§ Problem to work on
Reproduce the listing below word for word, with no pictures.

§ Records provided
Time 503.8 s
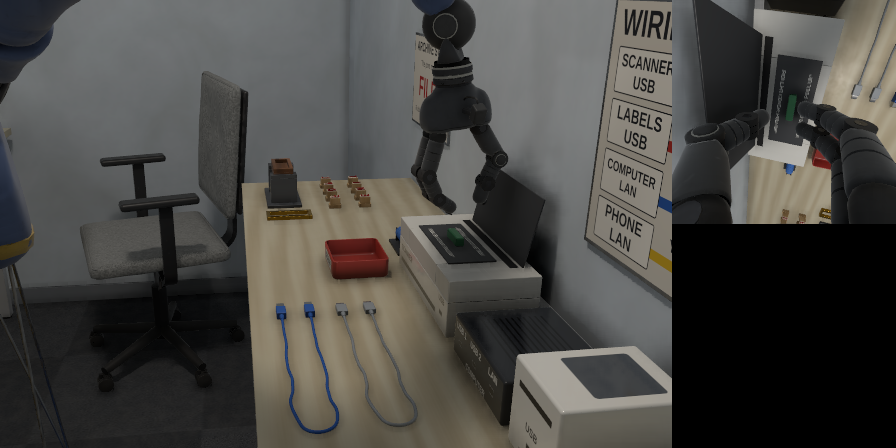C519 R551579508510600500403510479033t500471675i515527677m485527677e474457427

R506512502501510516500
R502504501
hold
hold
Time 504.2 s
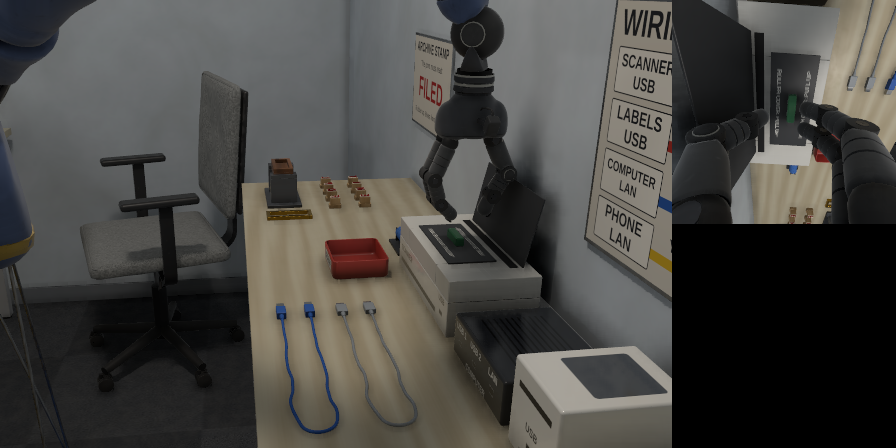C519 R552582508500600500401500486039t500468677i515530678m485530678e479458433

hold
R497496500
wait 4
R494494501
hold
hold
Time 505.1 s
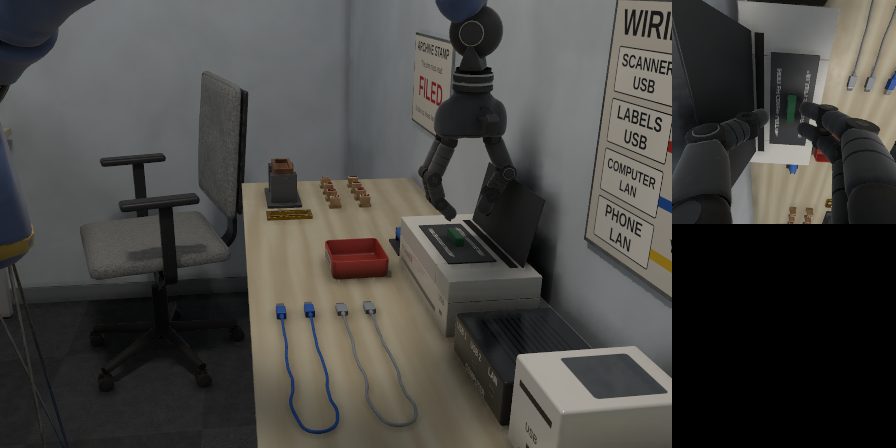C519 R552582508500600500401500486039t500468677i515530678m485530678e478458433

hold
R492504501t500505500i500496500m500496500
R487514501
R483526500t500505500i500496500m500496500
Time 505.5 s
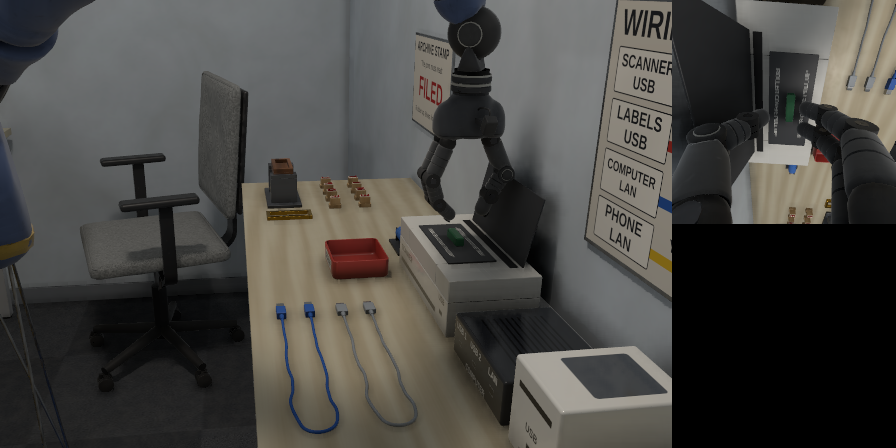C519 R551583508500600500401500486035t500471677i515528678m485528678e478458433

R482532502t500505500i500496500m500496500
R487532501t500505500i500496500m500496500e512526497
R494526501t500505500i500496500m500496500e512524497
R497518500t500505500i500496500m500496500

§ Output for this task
Time 503.8 s
C519 R551579508510600500403510479033t500471675i515527677m485527677e474457427

R506512502501510516500
R502504501
hold
hold
Time 504.2 s
C519 R552582508500600500401500486039t500468677i515530678m485530678e479458433

hold
R497496500
wait 4
R494494501
hold
hold
Time 505.1 s
C519 R552582508500600500401500486039t500468677i515530678m485530678e478458433

hold
R492504501t500505500i500496500m500496500
R487514501
R483526500t500505500i500496500m500496500
Time 505.5 s
C519 R551583508500600500401500486035t500471677i515528678m485528678e478458433

R482532502t500505500i500496500m500496500
R487532501t500505500i500496500m500496500e512526497
R494526501t500505500i500496500m500496500e512524497
R497518500t500505500i500496500m500496500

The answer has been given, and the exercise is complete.